The other two ‘message’ ballets could not sustain interest through their allotted half-hour: Bound To, Christopher Wheeldon’s exhortation to put down our electronic devices and connect with people, boasted an eye-catching pas de trois for a woman, a man and his smartphone, and a devastating conclusion in which the superb Lonnie Weeks came to a tragic end after ripping our hearts out of our chests. The rest was noise.
Otherness, Myles Thatcher’s earnest plea to accept all gender expressions, relied too heavily on color-coded costuming to convince us that, under our pink and blue neoprene suits, we are all uniformly chartreuse. Elsewhere, more witty and trenchant commentary on the social construction of masculinity has been offered most recently by Sean Dorsey in Boys In Trouble and by a trio of Hong Kong and mainland Chinese choreographers in Pomelo.Orange.Tangerine.
The remaining four pieces — all abstract, slickly designed, and expertly danced — mainly served as reminders to smash the patriarchy. Stanton Welch’s Bespoke, David Dawson’s Anima Animus, Edwaard Liang’s The Infinite Ocean, and Dwight Rhoden’s Let’s Begin at the End were rife with meaningless demonstrations of women being pummeled and tossed around, paraded aloft like trophies on poles, their legs yanked apart and crotches displayed from every possible angle. Men apparently have the magical power to send a woman into paroxysms by merely hovering a hand over her body — or so these choreographers tell us. Men can also spin women around upside down with their legs split like the blades of a helicopter. But should they?
It took a female choreographer to provide the most erotic image in the festival: that moment when Ulrik Birkkjaer in Cathy Marston’s Snowblind untied Mathilde Froustey’s apron and buried his face in it. The festival was otherwise littered with intimate acrobatic duets, magnificently executed, but the few that conveyed real emotion were crafted by Marston, Peck and Pita. The female-straddle-split-with-crotch-positioned-squarely-toward-the-audience was deployed so often by Welch, Dawson, Liang and Rhoden that it had all the novelty of a car chase in a TV cop show. In contrast, Alonzo King appears to have pressed that move into service only once in his Collective Agreement, to make a powerful statement about Sofiane Sylve’s vulnerability — and he had her traveling down a diagonal. In the immortal words of Emily Dickinson, “tell the truth, but tell it slant.”
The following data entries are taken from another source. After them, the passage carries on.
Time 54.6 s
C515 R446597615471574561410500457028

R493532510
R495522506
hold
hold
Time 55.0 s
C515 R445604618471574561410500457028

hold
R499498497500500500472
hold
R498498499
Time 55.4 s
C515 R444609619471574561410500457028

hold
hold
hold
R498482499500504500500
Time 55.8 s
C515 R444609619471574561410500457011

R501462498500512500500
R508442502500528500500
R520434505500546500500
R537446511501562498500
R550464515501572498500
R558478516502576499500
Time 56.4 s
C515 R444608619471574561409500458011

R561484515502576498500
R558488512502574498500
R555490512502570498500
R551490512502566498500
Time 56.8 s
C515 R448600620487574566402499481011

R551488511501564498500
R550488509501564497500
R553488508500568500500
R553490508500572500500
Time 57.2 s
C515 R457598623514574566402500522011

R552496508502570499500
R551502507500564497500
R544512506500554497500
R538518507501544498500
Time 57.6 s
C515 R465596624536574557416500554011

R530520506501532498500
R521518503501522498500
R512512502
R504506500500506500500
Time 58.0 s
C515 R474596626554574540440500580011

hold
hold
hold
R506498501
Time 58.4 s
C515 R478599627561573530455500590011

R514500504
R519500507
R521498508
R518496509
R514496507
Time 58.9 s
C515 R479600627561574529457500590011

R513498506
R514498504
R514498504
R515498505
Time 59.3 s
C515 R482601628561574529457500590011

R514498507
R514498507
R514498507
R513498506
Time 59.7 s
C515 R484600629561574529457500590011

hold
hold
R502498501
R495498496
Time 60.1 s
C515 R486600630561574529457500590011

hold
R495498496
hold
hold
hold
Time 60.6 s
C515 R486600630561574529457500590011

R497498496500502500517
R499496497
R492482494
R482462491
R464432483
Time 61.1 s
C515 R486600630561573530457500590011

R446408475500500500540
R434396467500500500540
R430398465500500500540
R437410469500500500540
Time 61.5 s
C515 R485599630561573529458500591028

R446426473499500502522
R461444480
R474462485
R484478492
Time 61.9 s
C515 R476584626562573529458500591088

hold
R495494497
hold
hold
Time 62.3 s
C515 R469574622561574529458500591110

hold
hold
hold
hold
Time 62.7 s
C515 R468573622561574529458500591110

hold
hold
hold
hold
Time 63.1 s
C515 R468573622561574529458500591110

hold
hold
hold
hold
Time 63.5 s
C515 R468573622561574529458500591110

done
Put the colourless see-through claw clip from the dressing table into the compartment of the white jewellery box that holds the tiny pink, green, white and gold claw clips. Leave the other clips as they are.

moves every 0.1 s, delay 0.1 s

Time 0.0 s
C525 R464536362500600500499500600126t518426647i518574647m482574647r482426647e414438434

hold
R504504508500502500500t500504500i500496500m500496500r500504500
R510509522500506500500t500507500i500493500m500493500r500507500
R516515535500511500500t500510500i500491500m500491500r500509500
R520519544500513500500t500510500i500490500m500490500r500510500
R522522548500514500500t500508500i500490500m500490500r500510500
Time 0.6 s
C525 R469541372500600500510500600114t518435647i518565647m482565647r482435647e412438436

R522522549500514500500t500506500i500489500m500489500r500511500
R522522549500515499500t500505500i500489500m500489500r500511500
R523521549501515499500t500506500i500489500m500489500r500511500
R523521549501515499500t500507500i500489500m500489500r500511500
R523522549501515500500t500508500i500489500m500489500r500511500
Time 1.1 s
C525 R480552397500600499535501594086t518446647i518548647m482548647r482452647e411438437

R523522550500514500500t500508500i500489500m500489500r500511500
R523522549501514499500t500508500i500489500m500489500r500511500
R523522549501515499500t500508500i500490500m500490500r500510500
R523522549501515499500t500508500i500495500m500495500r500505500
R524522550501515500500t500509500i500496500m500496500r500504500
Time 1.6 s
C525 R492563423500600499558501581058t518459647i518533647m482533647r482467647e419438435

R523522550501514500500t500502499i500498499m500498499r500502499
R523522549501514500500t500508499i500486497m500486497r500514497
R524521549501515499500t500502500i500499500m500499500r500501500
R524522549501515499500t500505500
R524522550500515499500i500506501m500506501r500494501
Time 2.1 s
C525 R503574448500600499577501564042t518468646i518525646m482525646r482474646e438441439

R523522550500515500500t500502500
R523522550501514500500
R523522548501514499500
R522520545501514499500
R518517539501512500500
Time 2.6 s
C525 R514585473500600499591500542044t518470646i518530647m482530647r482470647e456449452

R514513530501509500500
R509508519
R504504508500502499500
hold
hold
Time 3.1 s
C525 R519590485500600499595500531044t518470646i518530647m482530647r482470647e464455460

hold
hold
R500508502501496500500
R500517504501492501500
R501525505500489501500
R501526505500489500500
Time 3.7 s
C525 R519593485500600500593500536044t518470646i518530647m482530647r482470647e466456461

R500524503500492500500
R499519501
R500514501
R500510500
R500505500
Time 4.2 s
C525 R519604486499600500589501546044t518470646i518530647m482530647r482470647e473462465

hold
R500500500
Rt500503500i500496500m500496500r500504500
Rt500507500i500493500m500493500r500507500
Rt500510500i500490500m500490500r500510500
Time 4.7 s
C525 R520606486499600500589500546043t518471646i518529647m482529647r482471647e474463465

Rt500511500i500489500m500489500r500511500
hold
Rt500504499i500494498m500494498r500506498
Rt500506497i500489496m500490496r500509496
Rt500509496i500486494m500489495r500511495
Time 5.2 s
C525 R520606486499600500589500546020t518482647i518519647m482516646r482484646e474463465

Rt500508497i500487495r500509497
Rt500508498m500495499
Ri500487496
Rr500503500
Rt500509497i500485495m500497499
Female objectification aside, the company should be proud to have produced so many thought-provoking new pieces in one season. It was smart to commission work from choreographers as seasoned as these, the majority of whom have worked with San Francisco Ballet before.
Yet a truly bold move would be one that invests in the local dance ecosystem: hooking up with Bay Area artists who are already taking risks at a smaller scale, providing new platforms for emerging choreographers. In partnerships, San Francisco Ballet could interrogate what makes San Francisco unique, and how anxiety about the future has shaped the practices of local creators. The city that has led the nation in progressive movements, the home to tech startups that are taking over the world, the vaunted sanctuary city which has flipped a middle finger to the powers that be — surely these sources of pride can be reflected in the ballet company that bears its name.